Preferably, the HRTFs are equalized for maximum sound quality with
good vocalisation properties.
[0119] The front sum filter 128 of FIG. 9 is an approximation of
the sum and direct and shadowed frontal HRTF.
[0120] The filter implementation can be a direct form transfer
function (FIR) and (IIR) with a substantial FIR component allowing
for non-minimum phase transfer function. The system orders can be
selected by calculating a grid of approximation error versus FIR
and IIR order. The Sum and Difference filters can be approximated
with the order set at each point in the grid, then the error in the
Direct and Shadowed HRTF plotted--this is shown in FIG. 11 and FIG.
12 for the front direct and shadowed response respectively. Prony
analysis was used for the approximation.
[0121] The plots exhibit "knee" characteristics demonstrating the
significance of a certain order and diminishing returns beyond
that. The order for the two frontal filters can be selected based
on this information. Effective results were obtained with a FIR
order of 14 and an IIR order of 4.
[0122] The front difference filter 129 of FIG. 9 can be an
approximation of the frontal Direct HRTF minus the frontal Shadowed
HRTF. The approximation can be carried out as described in the
previous paragraph resulting in an FIR order of 14 and IIR order of
4.
[0123] The rear sum filter 119 is an approximation of the rear
Direct HRTF plus the rear Shadowed HRTF. The approximation can be
carried out as described for the frontal filters. A FIR order of 25
and IIR order of 4 was selected.
[0124] The rear difference filter 120 is an approximation of the
rear Direct HRTF minus the rear Shadowed HRTF. The approximation
can be carried out as described for the frontal filters. A FIR
order of 25 and IIR order of 4 was selected.
[0125] The reverb filter long delay line 129 is fed with a sum 126
of all the inputs (mono signal). Two sets of sparse tap
coefficients are used to create two outputs from this delay line.
The delay line 127 can be as long or as short as memory allows. A
minimum length of around 300-400 taps is preferred for reasonable
results. The sparse tap coefficients are similar in properties but
quite different in value. In a first example, the actual taps used
were generated by a random process with the following constraints:
[0126] No taps are present in the first 300-400 taps. This is to
create a gap between the initial HRTF response and the first early
echoes. This is to prevent obscuring the spatial location in the
initial HRTF. [0127] The taps decrease is amplitude with time. This
is to model the attenuation of transmission through air and lossy
reflection. The decrease was dithered to provide a degree of
randomness. This level of detail is not necessary but for longer
filters with many taps it produces much more natural sounding
results. [0128] The taps increase in frequency with time. This is
to model the increasing density of early echoes as the path length
increases and the possible paths to the listener increases.

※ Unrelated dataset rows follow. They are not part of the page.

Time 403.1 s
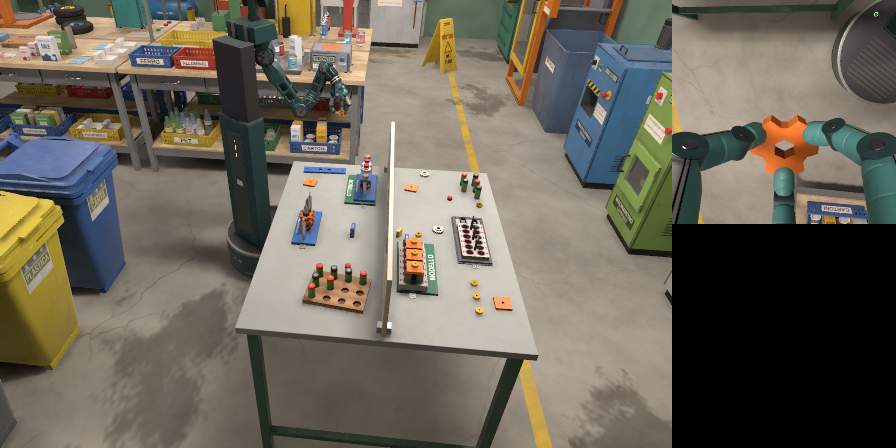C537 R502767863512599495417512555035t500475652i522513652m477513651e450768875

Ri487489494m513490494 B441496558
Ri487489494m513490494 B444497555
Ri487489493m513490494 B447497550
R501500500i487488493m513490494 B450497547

[0129] Several sets of random coefficients were created under these
constraints and a set chosen which looked to be evenly spread (not
too clustered) and produced a good sound. An example of such a
sparse tap filter is shown in FIG. 13.
[0130] Other methods and approximations for deriving the sparse tap
coefficients may be used but experimentation found this method to
be suitable.
[0131] The basic property of the reverb filter 127 is to create two
uncorrelated outputs which contain information from the mono input
signal dispersed in time without significant frequency coloration.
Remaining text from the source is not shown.